Single-maintainer risk (Karpathy's personal research project), no visible test suite or validation layer, and the agent-driven code modification loop has no built-in safety mechanisms—a poorly-designed agent instruction in program.md could corrupt train.py in unhelpful ways. The 5-minute fixed training window is a constraint, not validated. GPU-specific (NVIDIA H100 mentioned) with no fallback for CPU or other accelerators.

This is a released proof-of-concept snapshot. The repo is not an active development project with a backlog—it's a demonstration/template. Future iteration would focus on evolving program.md to be a more sophisticated agent prompt, adding more agents, and learning what 'research org code' works best, but that is future work outside this snapshot.

Clone: git clone https://github.com/karpathy/autoresearch.git && cd autoresearch. Install deps: uv sync (uses uv package manager as indicated by uv.lock). Prep data once: python prepare.py. Then: point an AI agent at program.md and let it run train.py in a loop, or manually iterate by editing train.py and running python train.py.

Daily commands: One-time setup: python prepare.py (downloads data, builds BPE tokenizer). Then run a single 5-minute training trial: python train.py (writes logs, checkpoints, and final val_bpb metric). To iterate: manually edit train.py, re-run python train.py. Or: have an AI agent do this in a loop via instructions in program.md.

• train.py — Core LLM training loop that agents will modify; implements the nanochat training setup on single GPU.
• program.md — System prompt and instructions for the AI agent describing what experiments to run and how to modify the codebase.
• prepare.py — Data preparation script that sets up training datasets; must run before training and agents may modify.
• analysis.ipynb — Jupyter notebook for analyzing experimental results and progress; documents what worked and what didn't.
• pyproject.toml — Project dependencies and Python version specification; defines the reproducible environment for agent runs.

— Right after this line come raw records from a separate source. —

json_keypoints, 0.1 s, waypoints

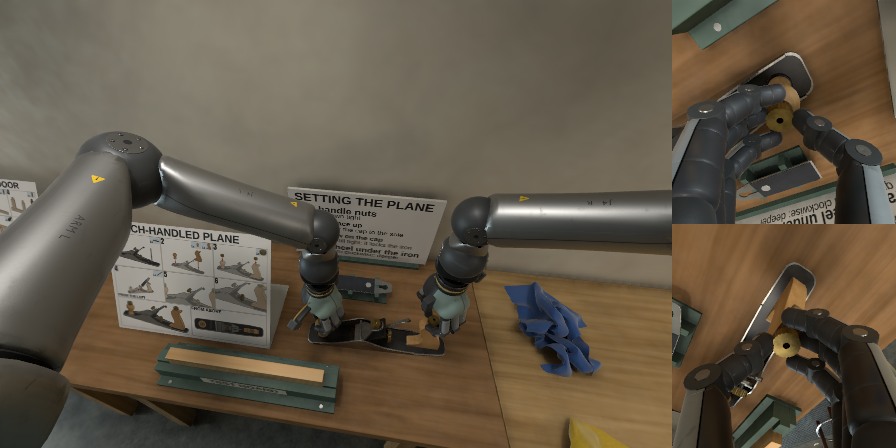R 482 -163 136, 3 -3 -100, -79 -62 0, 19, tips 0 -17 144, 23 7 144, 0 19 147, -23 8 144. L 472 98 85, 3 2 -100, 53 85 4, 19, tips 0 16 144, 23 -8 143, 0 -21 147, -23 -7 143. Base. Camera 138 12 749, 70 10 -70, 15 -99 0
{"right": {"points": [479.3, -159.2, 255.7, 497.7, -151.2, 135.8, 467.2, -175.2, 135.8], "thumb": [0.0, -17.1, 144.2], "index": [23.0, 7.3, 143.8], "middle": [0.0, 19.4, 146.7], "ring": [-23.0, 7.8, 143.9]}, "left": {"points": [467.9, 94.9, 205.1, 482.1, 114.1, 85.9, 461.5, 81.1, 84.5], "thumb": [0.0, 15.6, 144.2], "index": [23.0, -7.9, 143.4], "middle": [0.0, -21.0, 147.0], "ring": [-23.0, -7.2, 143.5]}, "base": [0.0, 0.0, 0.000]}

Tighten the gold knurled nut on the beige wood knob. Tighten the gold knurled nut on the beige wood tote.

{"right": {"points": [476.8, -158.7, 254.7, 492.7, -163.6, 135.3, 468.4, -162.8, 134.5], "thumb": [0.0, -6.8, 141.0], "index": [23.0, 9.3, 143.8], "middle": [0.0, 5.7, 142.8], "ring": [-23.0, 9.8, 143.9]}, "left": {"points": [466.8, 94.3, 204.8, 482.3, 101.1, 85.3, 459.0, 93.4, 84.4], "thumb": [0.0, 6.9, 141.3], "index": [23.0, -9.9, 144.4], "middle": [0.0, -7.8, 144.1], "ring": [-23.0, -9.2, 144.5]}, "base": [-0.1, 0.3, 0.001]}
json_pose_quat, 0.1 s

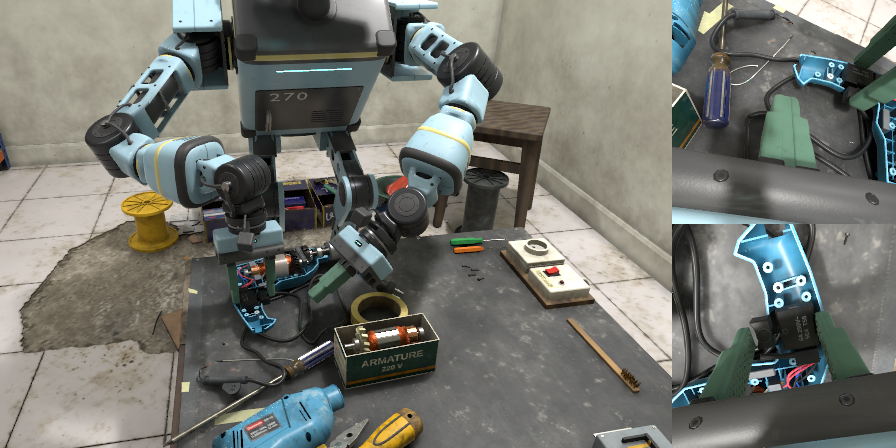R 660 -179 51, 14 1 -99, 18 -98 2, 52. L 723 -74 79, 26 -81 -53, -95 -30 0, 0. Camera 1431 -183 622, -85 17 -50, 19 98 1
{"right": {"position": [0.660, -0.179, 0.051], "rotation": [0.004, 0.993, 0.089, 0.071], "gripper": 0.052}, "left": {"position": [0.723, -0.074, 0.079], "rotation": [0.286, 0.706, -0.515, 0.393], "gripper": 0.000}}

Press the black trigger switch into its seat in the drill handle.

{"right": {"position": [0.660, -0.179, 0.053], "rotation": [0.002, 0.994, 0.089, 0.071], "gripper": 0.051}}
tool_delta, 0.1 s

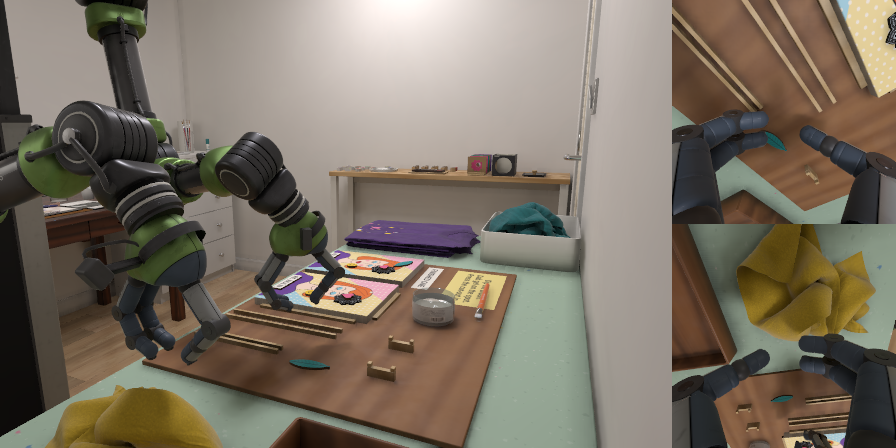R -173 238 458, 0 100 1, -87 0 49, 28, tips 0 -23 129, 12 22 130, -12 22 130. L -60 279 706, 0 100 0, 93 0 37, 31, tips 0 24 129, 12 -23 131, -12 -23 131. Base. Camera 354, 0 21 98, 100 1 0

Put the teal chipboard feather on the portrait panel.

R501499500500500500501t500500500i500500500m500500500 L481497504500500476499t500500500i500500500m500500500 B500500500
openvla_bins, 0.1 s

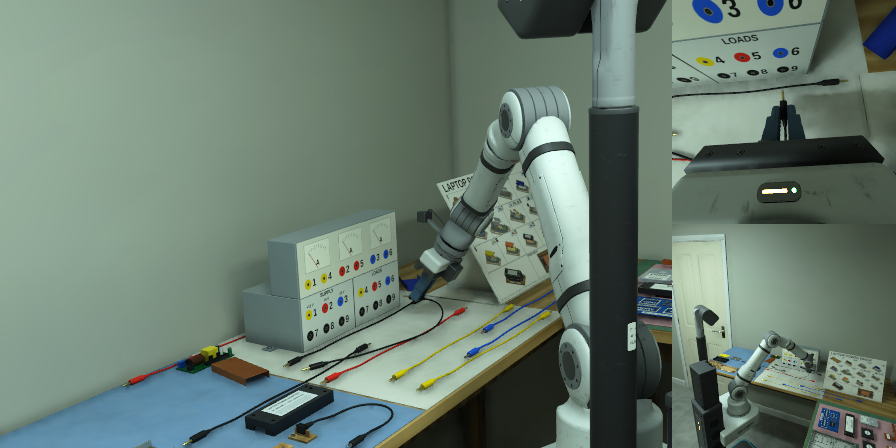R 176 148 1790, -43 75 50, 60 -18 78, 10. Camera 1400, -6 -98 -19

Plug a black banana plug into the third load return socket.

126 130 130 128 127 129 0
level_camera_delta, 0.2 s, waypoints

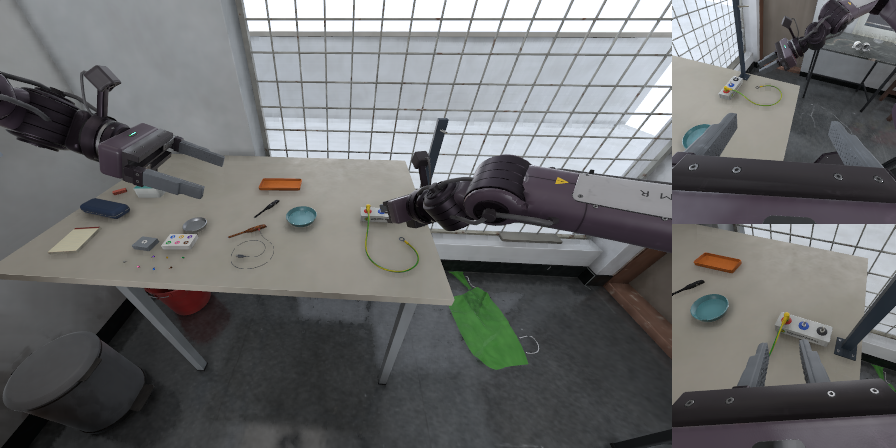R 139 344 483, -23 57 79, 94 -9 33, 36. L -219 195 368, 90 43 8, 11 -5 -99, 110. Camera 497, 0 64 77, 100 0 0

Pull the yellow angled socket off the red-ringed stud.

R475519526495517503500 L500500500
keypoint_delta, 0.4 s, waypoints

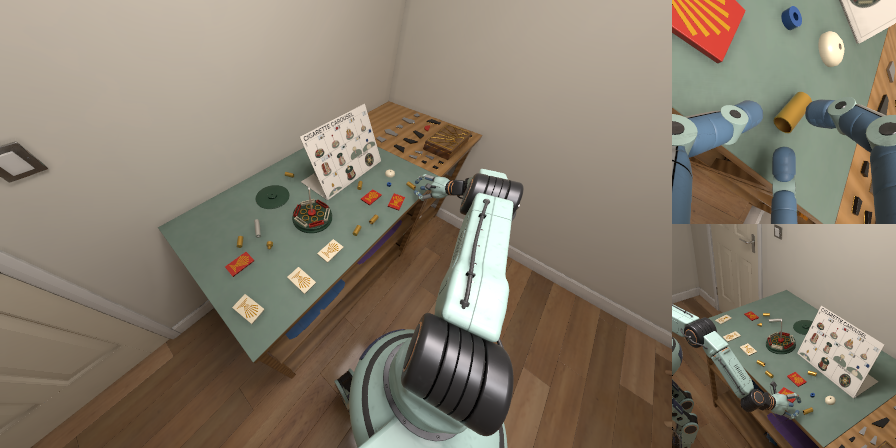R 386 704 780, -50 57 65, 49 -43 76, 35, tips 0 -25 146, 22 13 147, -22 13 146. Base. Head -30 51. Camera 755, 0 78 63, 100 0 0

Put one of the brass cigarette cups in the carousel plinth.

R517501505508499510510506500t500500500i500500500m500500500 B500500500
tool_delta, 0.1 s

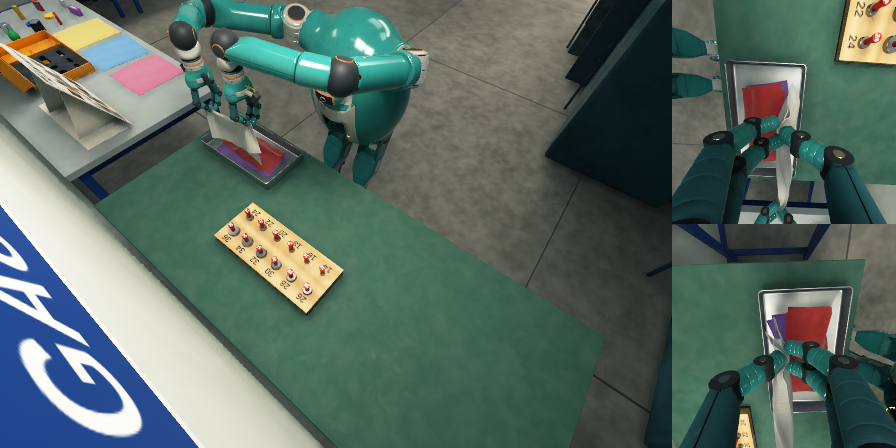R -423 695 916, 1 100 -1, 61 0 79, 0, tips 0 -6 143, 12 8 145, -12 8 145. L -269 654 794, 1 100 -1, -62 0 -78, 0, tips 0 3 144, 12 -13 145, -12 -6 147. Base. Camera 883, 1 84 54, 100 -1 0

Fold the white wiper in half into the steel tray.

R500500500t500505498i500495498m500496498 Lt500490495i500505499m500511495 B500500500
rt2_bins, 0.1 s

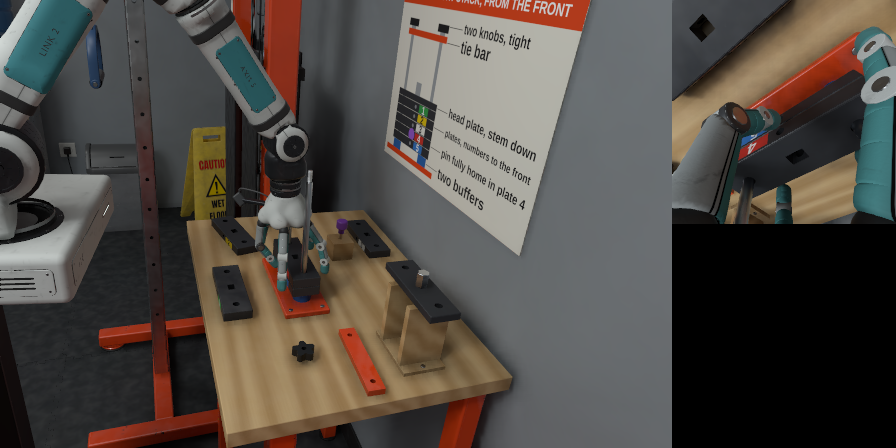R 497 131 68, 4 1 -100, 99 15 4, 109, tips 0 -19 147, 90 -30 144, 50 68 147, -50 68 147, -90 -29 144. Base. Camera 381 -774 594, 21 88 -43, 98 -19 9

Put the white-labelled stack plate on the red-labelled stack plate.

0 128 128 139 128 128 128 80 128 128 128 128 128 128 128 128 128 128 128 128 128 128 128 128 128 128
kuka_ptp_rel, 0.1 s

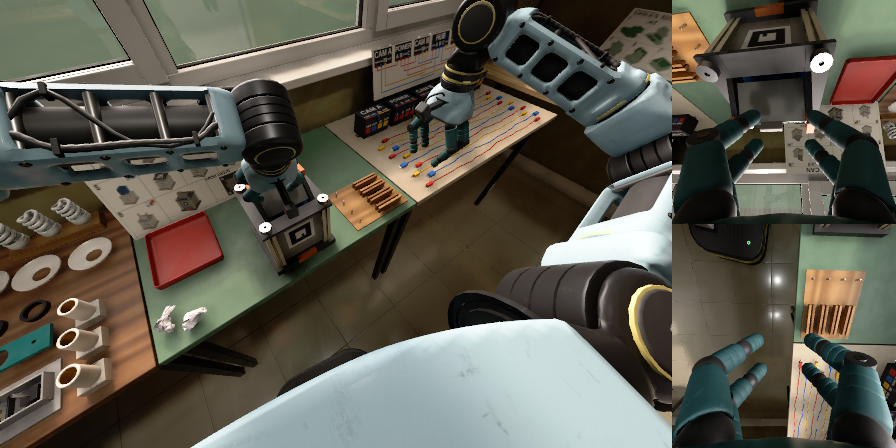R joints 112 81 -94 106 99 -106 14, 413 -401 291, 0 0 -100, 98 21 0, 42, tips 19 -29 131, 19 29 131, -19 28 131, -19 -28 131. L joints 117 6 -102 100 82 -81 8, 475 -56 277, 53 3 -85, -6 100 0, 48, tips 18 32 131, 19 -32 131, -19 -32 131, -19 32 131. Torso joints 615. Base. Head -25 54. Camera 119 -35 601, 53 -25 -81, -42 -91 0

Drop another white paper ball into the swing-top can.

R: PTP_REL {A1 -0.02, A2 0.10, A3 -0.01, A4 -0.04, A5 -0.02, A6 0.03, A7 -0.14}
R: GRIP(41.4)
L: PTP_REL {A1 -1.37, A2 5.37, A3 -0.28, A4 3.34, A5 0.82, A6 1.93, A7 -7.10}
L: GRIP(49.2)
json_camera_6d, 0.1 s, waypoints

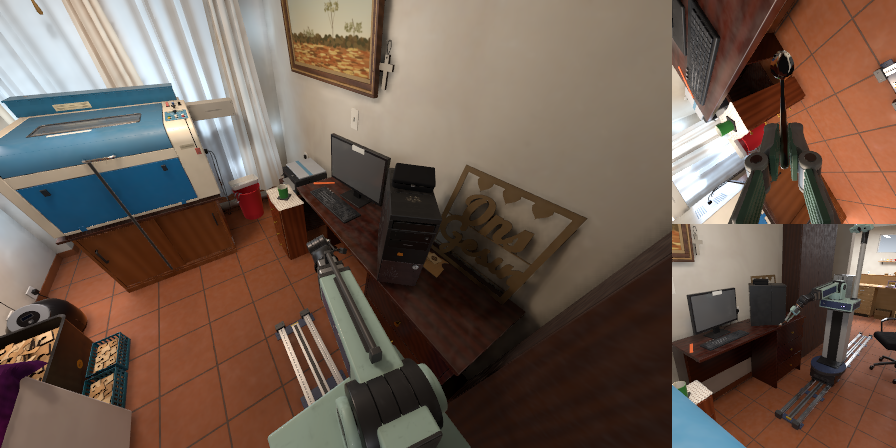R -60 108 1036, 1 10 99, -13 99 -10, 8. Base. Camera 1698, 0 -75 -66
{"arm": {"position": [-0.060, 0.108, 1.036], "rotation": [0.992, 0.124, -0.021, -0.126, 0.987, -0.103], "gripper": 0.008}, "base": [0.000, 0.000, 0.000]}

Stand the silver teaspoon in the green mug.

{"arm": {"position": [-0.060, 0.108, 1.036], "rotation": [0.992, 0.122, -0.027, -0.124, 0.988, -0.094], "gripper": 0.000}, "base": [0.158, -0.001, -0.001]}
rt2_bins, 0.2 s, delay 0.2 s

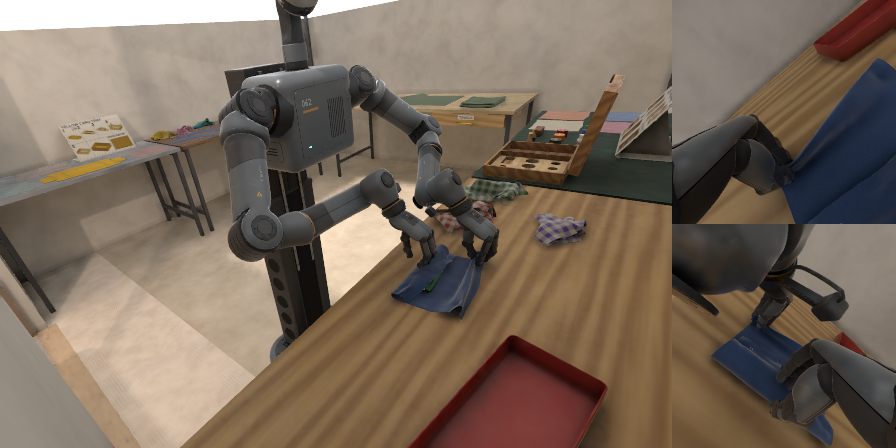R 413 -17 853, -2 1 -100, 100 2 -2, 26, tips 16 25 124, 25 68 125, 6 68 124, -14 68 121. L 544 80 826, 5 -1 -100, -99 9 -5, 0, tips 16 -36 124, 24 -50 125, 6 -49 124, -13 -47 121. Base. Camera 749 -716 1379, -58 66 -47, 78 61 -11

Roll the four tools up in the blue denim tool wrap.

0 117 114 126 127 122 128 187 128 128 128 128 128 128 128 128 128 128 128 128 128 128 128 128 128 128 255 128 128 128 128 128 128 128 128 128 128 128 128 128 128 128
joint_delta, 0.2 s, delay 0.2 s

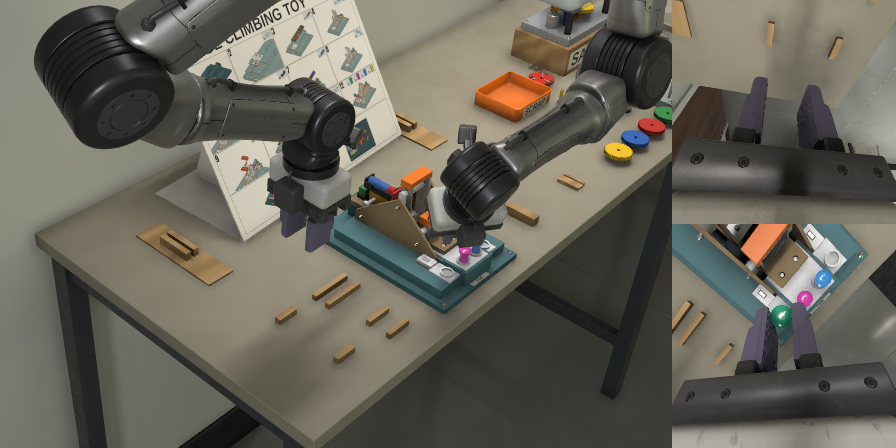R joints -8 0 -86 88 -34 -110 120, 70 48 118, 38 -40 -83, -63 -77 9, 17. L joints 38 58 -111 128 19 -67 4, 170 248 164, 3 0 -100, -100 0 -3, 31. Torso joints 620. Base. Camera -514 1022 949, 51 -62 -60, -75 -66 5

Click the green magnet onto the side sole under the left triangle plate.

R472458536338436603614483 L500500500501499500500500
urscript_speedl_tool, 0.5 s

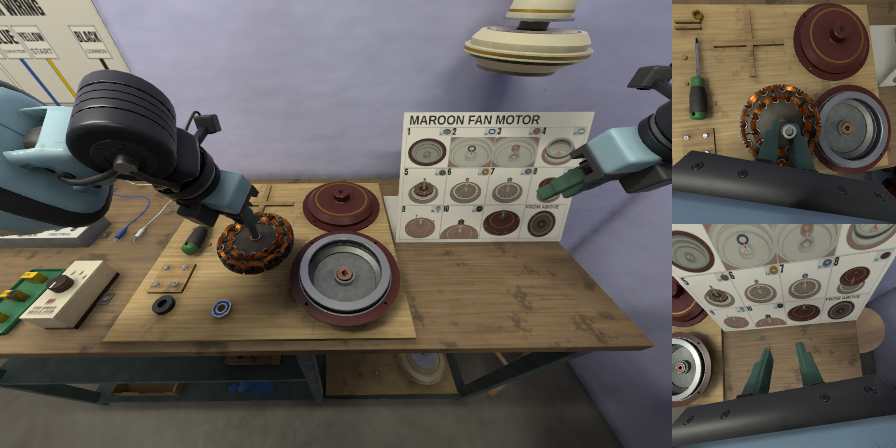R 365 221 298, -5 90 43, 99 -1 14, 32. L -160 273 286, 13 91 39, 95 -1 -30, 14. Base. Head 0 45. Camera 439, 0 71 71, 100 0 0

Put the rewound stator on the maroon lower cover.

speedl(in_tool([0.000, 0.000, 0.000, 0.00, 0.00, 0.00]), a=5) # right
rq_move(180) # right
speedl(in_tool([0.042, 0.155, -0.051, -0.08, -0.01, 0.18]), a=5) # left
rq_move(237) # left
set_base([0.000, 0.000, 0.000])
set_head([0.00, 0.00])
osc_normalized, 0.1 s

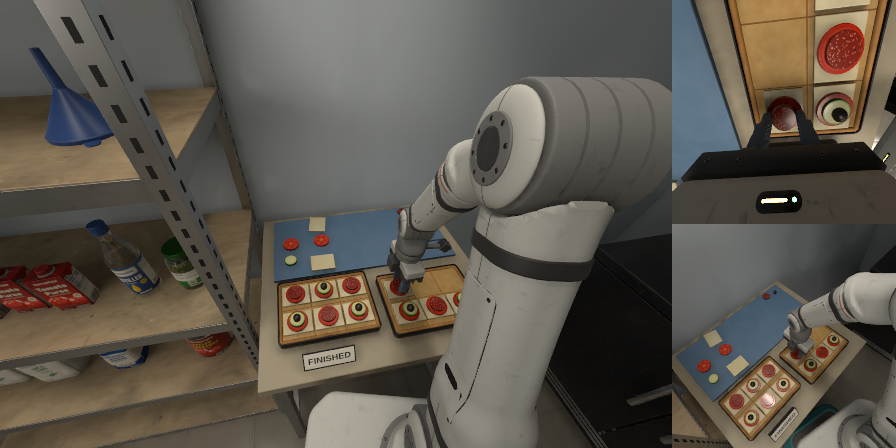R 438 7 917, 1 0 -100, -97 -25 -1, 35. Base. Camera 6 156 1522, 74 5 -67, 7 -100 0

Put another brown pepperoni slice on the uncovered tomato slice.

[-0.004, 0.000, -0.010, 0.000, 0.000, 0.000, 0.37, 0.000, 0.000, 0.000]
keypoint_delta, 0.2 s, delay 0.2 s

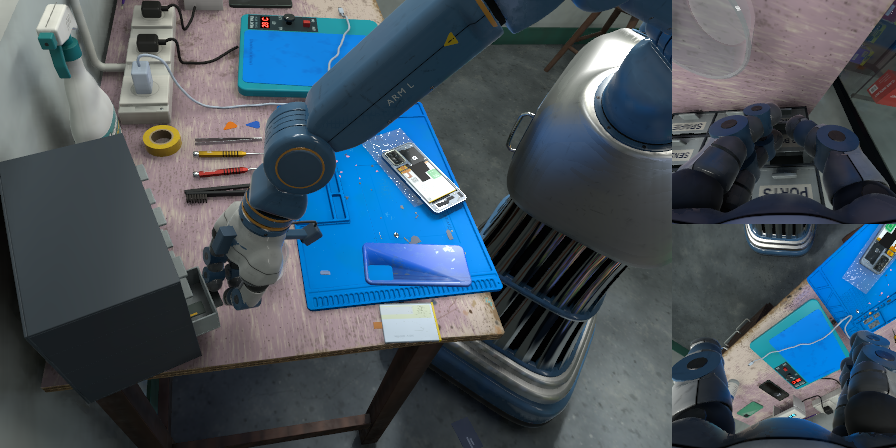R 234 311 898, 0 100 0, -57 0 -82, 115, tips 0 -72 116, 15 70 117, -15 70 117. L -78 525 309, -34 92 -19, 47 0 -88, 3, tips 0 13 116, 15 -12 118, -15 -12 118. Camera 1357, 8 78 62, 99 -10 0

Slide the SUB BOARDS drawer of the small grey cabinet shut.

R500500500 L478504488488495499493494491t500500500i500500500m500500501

• AI Agent (external orchestrator) (LLM + code generation (external to repo)) — Autonomously reads program.md, modifies train.py and prepare.py, launches training, parses results, decides whether to keep changes.
  • Failure mode: Generated invalid Python code, infinite loops, out-of-memory, or catastrophic loss spikes; corrupts experiment log.
• train.py (PyTorch, Python) — Implements nanochat model training loop; forwards metrics to stdout for agent parsing.
  • Failure mode: Syntax/runtime errors from agent modifications; diverging loss; GPU OOM.
• prepare.py (Python, file I/O) — Data loading and preprocessing pipeline; creates train/val datasets.
  • Failure mode: Data corruption, missing files, encoding errors if agent modifies incorrectly.
• program.md (Markdown, natural language) — High-level prompt and constraints; guides agent's modification decisions.
  • Failure mode: Ambiguous or contradictory instructions cause agent to make suboptimal or harmful changes.
• analysis.ipynb (Jupyter, Pandas, Matplotlib) — Post-run aggregation and visualization; human reviews progress in the morning.
  • Failure mode: Corrupted notebook state if agent writes invalid JSON or cells; hard to parse results.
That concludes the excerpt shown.